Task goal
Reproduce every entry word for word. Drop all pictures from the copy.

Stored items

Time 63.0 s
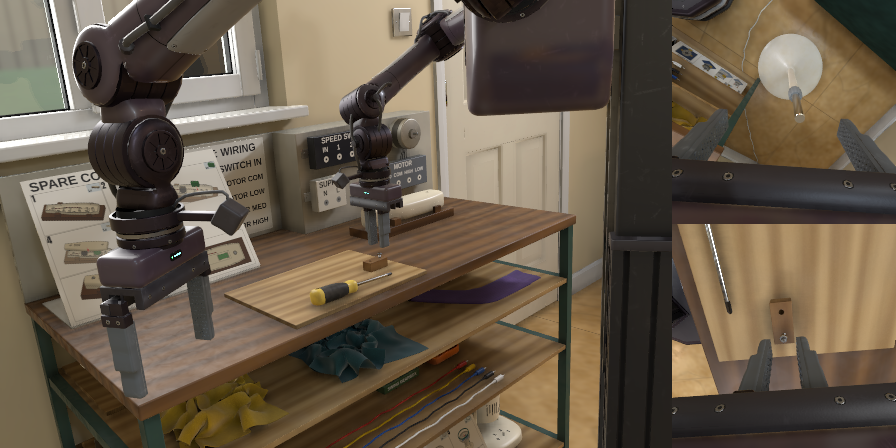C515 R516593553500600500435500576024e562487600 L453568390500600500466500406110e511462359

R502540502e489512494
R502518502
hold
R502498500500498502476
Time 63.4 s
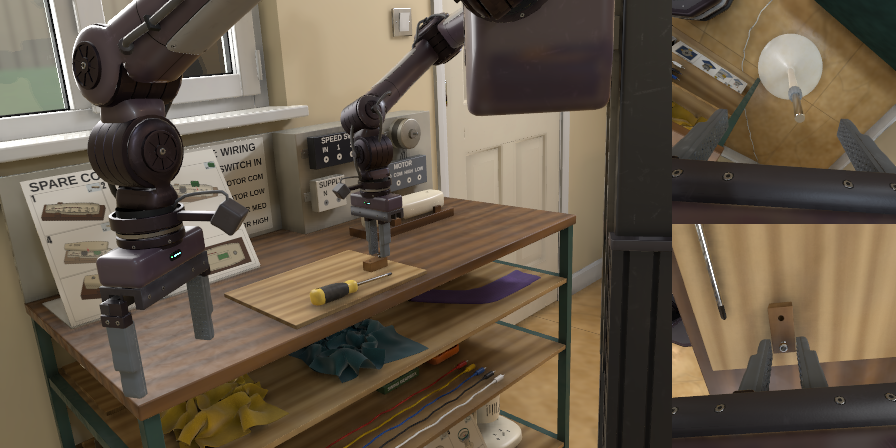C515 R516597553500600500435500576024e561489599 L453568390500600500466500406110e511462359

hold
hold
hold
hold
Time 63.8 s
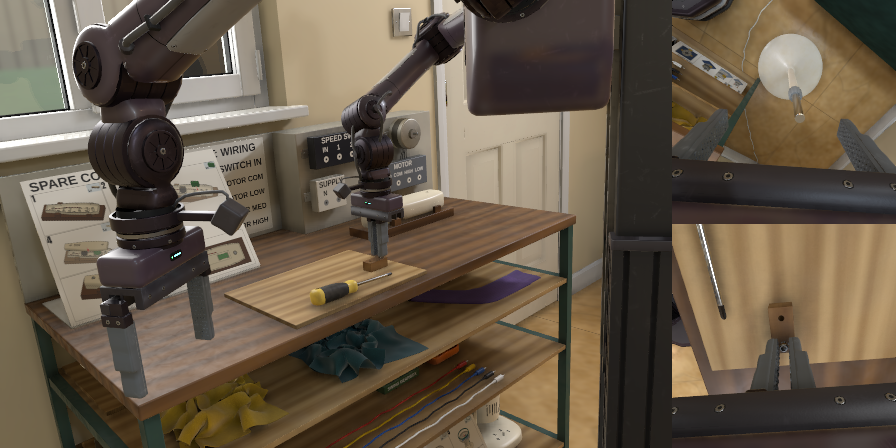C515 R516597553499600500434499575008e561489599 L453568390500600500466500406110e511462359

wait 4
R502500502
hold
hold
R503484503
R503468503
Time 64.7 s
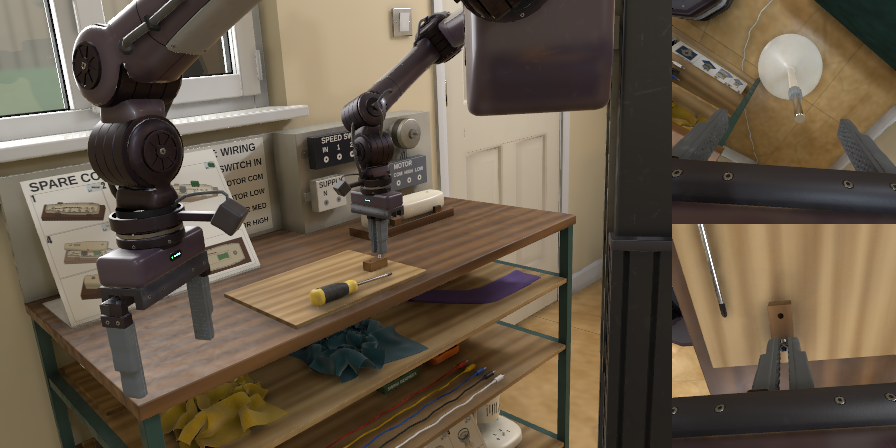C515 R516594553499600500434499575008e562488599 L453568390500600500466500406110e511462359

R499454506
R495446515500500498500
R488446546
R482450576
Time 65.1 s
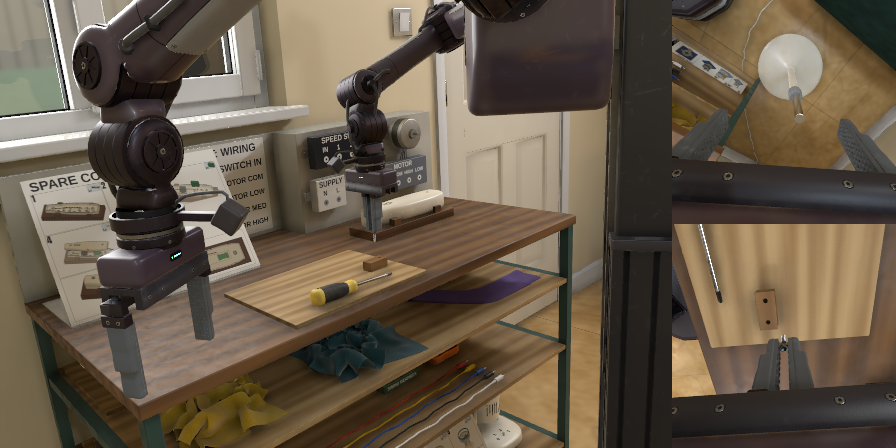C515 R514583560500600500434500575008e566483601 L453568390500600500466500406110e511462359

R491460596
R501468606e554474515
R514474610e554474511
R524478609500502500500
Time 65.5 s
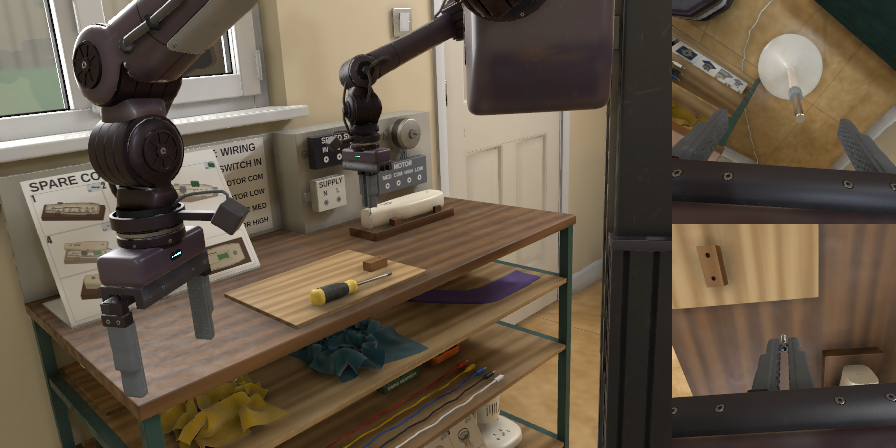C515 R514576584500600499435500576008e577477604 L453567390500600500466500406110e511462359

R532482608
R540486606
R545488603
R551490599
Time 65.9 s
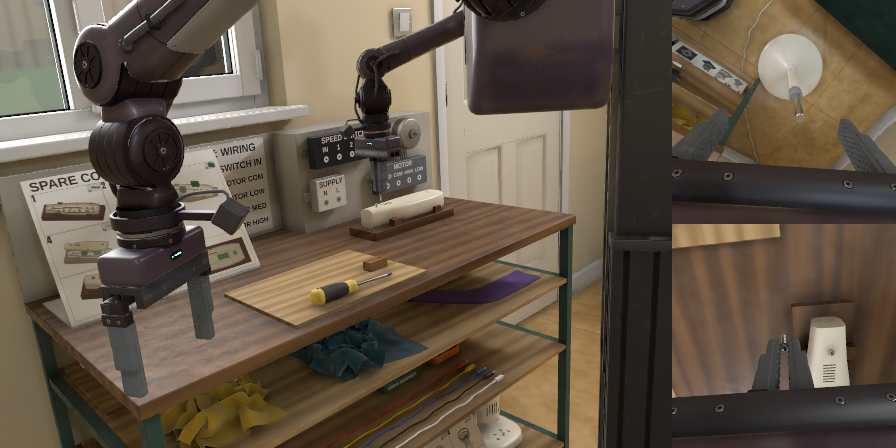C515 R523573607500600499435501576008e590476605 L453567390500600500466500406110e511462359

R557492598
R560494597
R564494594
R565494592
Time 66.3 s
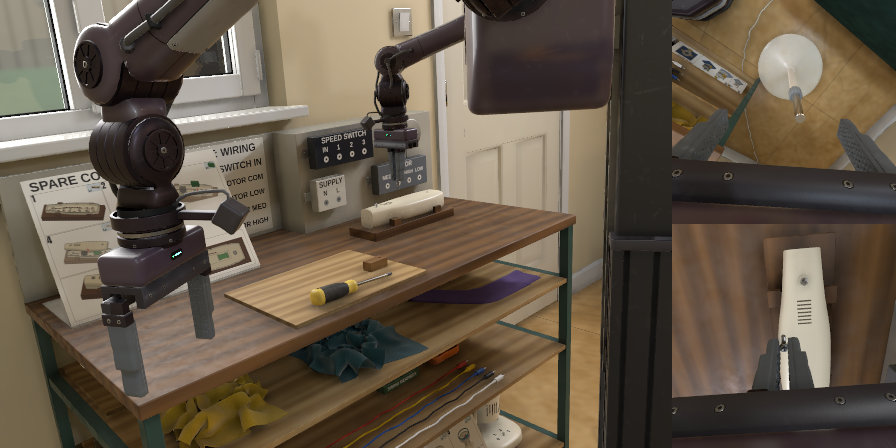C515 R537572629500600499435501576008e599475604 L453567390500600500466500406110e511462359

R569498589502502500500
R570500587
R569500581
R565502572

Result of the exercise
Time 63.0 s
C515 R516593553500600500435500576024e562487600 L453568390500600500466500406110e511462359

R502540502e489512494
R502518502
hold
R502498500500498502476
Time 63.4 s
C515 R516597553500600500435500576024e561489599 L453568390500600500466500406110e511462359

hold
hold
hold
hold
Time 63.8 s
C515 R516597553499600500434499575008e561489599 L453568390500600500466500406110e511462359

wait 4
R502500502
hold
hold
R503484503
R503468503
Time 64.7 s
C515 R516594553499600500434499575008e562488599 L453568390500600500466500406110e511462359

R499454506
R495446515500500498500
R488446546
R482450576
Time 65.1 s
C515 R514583560500600500434500575008e566483601 L453568390500600500466500406110e511462359

R491460596
R501468606e554474515
R514474610e554474511
R524478609500502500500
Time 65.5 s
C515 R514576584500600499435500576008e577477604 L453567390500600500466500406110e511462359

R532482608
R540486606
R545488603
R551490599
Time 65.9 s
C515 R523573607500600499435501576008e590476605 L453567390500600500466500406110e511462359

R557492598
R560494597
R564494594
R565494592
Time 66.3 s
C515 R537572629500600499435501576008e599475604 L453567390500600500466500406110e511462359

R569498589502502500500
R570500587
R569500581
R565502572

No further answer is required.